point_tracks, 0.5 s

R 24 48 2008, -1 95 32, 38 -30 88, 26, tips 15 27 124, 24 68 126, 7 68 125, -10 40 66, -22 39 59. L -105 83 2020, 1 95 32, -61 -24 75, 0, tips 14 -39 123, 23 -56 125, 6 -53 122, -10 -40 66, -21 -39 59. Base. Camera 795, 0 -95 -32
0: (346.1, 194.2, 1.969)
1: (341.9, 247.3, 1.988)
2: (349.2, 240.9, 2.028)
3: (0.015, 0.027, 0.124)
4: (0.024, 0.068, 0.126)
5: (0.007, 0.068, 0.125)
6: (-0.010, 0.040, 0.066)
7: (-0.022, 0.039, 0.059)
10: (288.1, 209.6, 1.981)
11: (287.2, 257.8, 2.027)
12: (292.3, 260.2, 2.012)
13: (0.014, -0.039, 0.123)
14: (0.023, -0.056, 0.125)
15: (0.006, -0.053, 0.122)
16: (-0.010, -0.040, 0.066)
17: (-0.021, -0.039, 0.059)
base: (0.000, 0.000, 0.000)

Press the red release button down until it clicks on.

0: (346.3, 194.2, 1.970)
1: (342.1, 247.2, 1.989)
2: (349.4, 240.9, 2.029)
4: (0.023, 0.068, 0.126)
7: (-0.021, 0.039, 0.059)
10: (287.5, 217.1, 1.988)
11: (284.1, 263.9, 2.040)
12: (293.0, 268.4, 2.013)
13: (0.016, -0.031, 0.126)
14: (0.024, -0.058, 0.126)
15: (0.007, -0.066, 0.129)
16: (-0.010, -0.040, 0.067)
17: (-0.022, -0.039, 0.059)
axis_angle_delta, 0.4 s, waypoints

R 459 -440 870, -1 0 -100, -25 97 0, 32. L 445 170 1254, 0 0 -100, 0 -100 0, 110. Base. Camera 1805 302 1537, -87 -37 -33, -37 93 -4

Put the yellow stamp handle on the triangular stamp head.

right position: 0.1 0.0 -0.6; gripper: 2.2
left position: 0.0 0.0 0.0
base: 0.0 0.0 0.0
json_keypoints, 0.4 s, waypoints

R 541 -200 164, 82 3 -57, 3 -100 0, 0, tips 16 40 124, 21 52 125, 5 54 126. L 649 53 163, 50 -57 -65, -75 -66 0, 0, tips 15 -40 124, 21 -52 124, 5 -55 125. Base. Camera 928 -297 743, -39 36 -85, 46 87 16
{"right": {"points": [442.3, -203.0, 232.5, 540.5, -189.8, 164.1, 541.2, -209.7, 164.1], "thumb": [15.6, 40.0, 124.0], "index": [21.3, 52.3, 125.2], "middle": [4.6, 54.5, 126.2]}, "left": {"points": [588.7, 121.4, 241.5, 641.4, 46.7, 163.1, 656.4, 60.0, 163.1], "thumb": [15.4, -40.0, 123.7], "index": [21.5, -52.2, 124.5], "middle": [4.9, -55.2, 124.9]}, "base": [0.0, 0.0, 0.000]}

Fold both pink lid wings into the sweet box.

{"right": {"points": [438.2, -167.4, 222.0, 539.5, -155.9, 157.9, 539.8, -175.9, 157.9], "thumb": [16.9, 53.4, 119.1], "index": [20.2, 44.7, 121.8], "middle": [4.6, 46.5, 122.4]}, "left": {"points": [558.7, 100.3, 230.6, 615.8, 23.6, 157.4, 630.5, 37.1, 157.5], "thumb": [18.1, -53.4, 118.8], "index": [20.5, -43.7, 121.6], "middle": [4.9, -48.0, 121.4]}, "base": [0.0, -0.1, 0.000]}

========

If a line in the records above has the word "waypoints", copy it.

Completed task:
axis_angle_delta, 0.4 s, waypoints
json_keypoints, 0.4 s, waypoints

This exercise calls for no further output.